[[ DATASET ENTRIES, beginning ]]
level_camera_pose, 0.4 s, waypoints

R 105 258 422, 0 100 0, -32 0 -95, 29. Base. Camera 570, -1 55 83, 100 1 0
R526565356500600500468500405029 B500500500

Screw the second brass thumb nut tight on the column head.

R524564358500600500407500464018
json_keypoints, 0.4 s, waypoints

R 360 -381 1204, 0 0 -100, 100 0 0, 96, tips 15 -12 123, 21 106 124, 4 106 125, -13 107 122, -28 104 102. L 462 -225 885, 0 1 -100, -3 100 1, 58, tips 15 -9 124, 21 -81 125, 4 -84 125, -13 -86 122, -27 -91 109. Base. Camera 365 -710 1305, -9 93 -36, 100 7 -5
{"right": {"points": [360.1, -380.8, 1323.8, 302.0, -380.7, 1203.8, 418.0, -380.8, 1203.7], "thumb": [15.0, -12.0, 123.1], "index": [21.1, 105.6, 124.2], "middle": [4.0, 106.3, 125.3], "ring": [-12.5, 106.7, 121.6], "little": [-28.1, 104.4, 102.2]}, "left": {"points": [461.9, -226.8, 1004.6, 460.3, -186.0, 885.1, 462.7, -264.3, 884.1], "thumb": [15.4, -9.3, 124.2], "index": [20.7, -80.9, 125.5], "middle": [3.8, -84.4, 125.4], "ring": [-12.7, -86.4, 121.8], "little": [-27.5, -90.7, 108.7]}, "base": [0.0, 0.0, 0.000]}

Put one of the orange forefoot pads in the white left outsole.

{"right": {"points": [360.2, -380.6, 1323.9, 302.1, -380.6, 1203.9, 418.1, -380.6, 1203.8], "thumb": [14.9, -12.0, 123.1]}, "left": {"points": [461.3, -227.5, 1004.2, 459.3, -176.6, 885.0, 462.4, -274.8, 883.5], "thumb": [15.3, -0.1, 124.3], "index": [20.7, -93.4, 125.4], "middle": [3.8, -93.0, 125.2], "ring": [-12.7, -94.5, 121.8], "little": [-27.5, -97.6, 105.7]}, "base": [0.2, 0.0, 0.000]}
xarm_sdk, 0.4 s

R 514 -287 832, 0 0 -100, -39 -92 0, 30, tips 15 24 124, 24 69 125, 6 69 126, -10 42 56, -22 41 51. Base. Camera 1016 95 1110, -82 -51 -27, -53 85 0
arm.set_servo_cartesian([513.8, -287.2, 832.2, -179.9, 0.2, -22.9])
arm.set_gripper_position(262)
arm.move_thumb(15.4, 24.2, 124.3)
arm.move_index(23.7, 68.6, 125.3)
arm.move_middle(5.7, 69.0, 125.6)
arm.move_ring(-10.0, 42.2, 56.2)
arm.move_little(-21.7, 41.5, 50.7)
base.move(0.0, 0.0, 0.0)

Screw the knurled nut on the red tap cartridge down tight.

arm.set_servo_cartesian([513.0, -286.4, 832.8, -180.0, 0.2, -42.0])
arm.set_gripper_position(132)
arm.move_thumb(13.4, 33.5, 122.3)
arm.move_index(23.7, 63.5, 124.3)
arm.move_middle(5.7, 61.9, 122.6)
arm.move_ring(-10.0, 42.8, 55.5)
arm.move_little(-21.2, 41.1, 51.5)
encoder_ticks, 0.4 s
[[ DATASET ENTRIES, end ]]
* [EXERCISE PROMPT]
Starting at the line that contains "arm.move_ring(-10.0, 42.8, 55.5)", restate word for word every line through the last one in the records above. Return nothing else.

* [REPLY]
arm.move_ring(-10.0, 42.8, 55.5)
arm.move_little(-21.2, 41.1, 51.5)
encoder_ticks, 0.4 s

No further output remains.